Первые мгновения фильма — несколько музыкальных тактов, ставших увертюрой, несущей тревожное предчувствие неотвратимости и трагичности того, что еще не свершилось, но уже совершается и свершится и соединившееся с ней, возникшее на черном экране короткое и уже какое-то роковое слово — «Молох», в котором угадывается зловещий образ нацистской символики. И, как во всех фильмах Сокурова, музыка — смысловой камертон произведения, встречает зрителя и она же тревожно-трагическим предостережением прощается с ним на [65] заключительных титрах перед тем, как вспыхнет свет в зале и все окажутся уже в «этой» жизни. Этот музыкально-графический эпиграф, ставший эпилогом, как будто говорит: — смотрите, как начинается то, что потом будет казаться непостижимым, предопределенным и неумолимым.

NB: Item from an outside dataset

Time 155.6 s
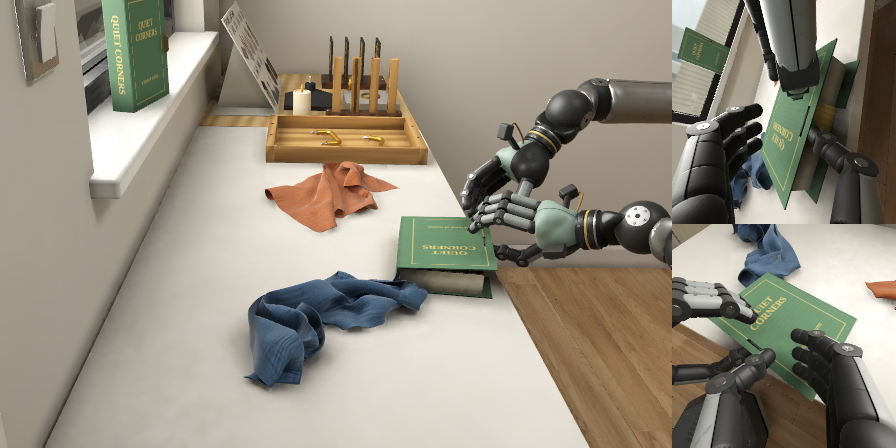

Дальше все события, которые предстанут на экране, во всей их, на первый взгляд, обыкновенности окрашиваются этой изначальной интонацией, приглашающей вслушаться в потаенное звучание происходящего, увидеть то, что не очевидно, совместить роковую поступь истории с обыденностью ее конкретных мгновений, соединить прошлое, настоящее и будущее и в чужой и в своей реальной жизни.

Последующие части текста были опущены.